Now we have $$\mathbb{E}\left [ |X_{T\wedge n}-X_T| ] =\mathbb{E} [ |X_{T\wedge n}-X_T|\chi_\left \{ \left. T>n \right \} \right. \right ] +\mathbb{E}\left [ |X_{T\wedge n}-X_T|\chi_\left \{ \left. T\leq n \right \} \right. \right ] \\ =\mathbb{E} [ |X_{n}-X_T|\chi_\left \{ \left. T>n \right \} \right. ] \\ \leq \mathbb{E}\left [ |X_{n}|\chi_\left \{ \left. T>n \right \} \right. \right ]+ \mathbb{E}\left [ |X_{T}|\chi_\left \{ \left. T>n \right \} \right. \right ] \rightarrow 0$$ as $n\rightarrow \infty$ by assumption and previous part.
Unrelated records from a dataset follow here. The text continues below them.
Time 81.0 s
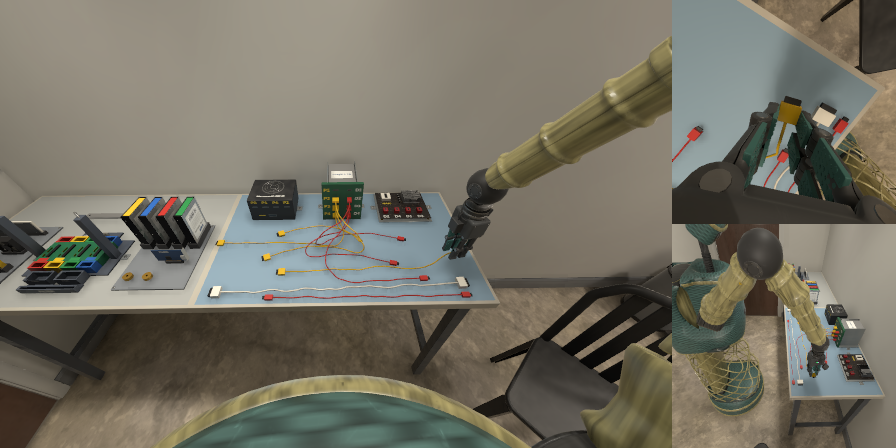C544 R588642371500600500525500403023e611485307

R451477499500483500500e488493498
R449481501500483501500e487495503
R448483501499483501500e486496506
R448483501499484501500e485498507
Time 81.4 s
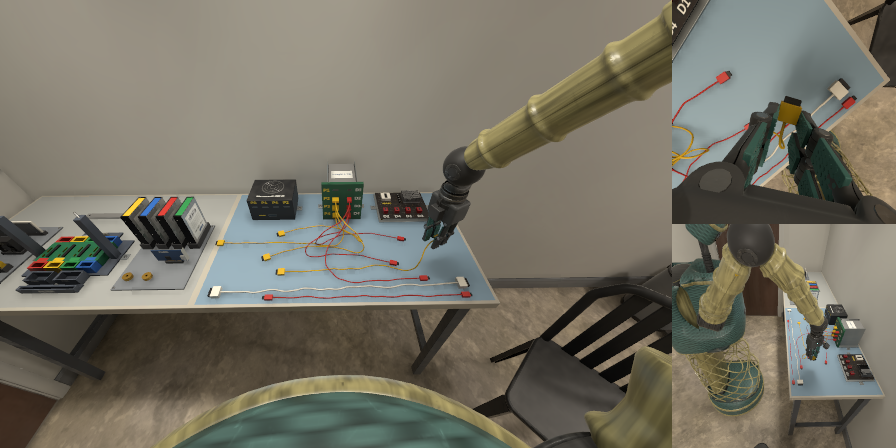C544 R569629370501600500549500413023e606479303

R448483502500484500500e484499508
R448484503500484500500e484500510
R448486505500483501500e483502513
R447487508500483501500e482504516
Note that ${T\wedge n}$ is bounded stoping time , hence $\mathbb{E}\left [ X_{T\wedge n} ] =\mathbb{E} [ X_{0} \right ]$ by optional sampling theorem. Finally we have $$ |\mathbb{E}\left [ X_{T} ] -\mathbb{E} [ X_{0} \right ]|=|\mathbb{E}\left [ X_{T} ] -\mathbb{E} [ X_{T\wedge n} \right ]| \\ \leq \mathbb{E}\left [ |X_{T} - X_{T\wedge n} \right| ]\rightarrow 0$$ as $n\rightarrow \infty$ by previous part. Hence $ \mathbb{E}\left [ X_{T} ] =\mathbb{E} [ X_{0} \right ]$